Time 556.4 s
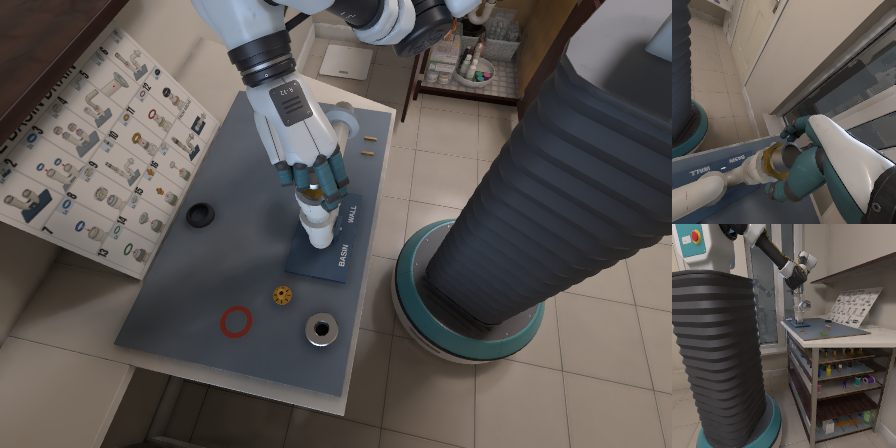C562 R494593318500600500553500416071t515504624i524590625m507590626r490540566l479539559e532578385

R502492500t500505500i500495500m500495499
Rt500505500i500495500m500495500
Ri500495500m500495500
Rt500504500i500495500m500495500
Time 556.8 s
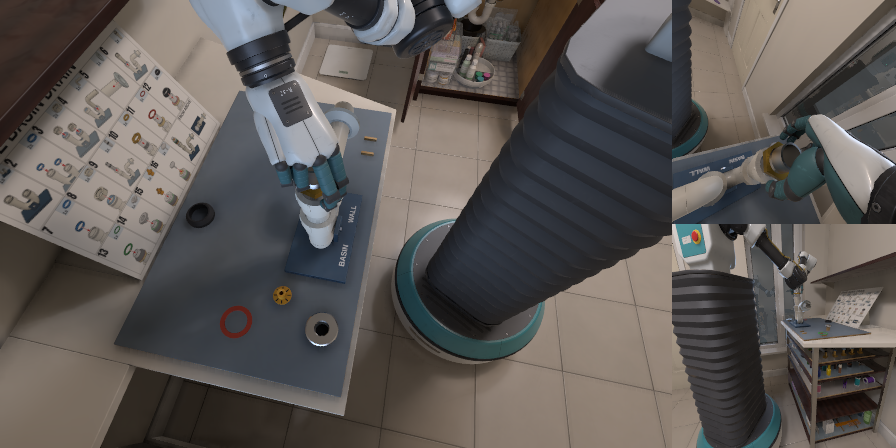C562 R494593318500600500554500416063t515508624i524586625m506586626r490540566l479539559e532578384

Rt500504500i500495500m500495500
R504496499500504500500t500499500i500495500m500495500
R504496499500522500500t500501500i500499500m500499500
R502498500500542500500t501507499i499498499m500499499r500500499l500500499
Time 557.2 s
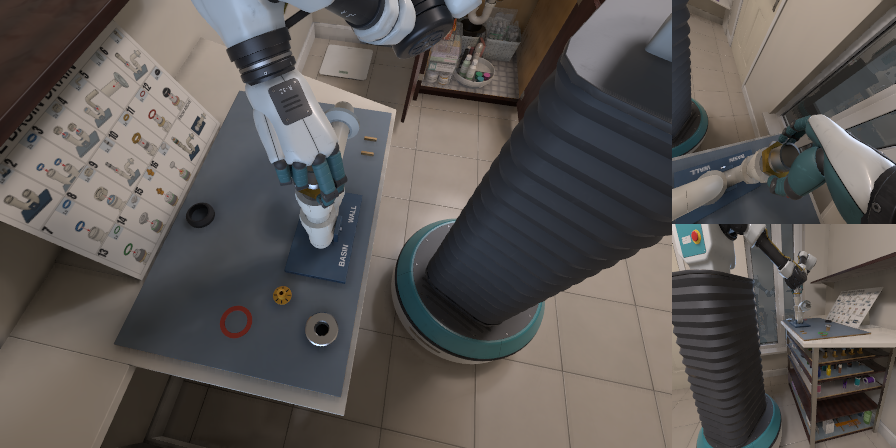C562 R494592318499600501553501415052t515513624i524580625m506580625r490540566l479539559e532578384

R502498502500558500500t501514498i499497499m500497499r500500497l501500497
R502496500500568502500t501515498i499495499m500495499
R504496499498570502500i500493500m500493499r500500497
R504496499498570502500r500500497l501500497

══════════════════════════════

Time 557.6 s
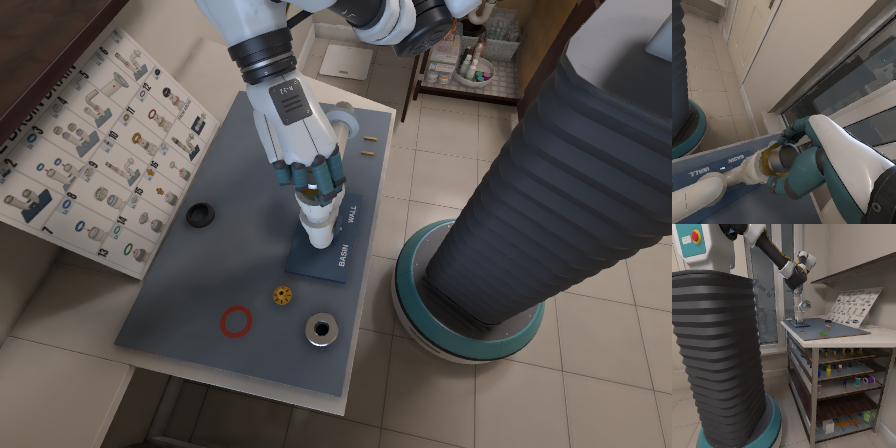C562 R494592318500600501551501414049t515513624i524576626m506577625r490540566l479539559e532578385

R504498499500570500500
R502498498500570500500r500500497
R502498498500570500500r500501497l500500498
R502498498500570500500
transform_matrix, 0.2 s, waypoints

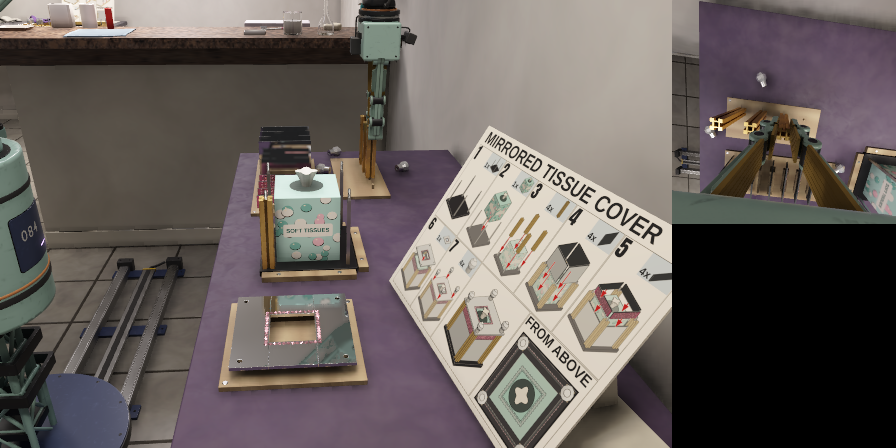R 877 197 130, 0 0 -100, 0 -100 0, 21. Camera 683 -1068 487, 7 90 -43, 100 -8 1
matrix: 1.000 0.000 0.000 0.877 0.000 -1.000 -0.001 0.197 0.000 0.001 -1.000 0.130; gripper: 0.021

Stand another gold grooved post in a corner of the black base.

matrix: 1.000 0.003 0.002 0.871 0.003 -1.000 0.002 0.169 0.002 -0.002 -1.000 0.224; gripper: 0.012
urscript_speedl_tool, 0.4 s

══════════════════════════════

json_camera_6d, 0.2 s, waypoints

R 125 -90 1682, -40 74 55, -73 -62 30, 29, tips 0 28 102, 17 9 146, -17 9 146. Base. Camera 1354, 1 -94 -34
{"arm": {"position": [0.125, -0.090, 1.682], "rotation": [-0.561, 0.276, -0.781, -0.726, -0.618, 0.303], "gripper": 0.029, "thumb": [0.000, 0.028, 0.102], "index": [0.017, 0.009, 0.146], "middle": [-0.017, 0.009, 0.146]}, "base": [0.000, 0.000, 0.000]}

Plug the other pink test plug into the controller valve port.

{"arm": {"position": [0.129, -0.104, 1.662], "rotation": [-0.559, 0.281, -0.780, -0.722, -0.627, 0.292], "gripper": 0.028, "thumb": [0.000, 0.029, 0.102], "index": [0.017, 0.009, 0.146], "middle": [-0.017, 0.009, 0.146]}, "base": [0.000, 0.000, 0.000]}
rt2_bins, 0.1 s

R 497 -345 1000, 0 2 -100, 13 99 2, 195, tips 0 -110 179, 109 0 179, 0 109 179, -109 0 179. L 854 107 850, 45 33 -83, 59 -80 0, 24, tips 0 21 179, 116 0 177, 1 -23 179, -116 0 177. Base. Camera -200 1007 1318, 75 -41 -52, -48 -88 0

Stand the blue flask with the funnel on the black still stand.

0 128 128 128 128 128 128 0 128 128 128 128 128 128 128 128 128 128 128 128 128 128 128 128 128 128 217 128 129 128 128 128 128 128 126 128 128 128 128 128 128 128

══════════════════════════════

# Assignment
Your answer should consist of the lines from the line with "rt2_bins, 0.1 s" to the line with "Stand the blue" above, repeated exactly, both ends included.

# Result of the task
rt2_bins, 0.1 s

R 497 -345 1000, 0 2 -100, 13 99 2, 195, tips 0 -110 179, 109 0 179, 0 109 179, -109 0 179. L 854 107 850, 45 33 -83, 59 -80 0, 24, tips 0 21 179, 116 0 177, 1 -23 179, -116 0 177. Base. Camera -200 1007 1318, 75 -41 -52, -48 -88 0

Stand the blue flask with the funnel on the black still stand.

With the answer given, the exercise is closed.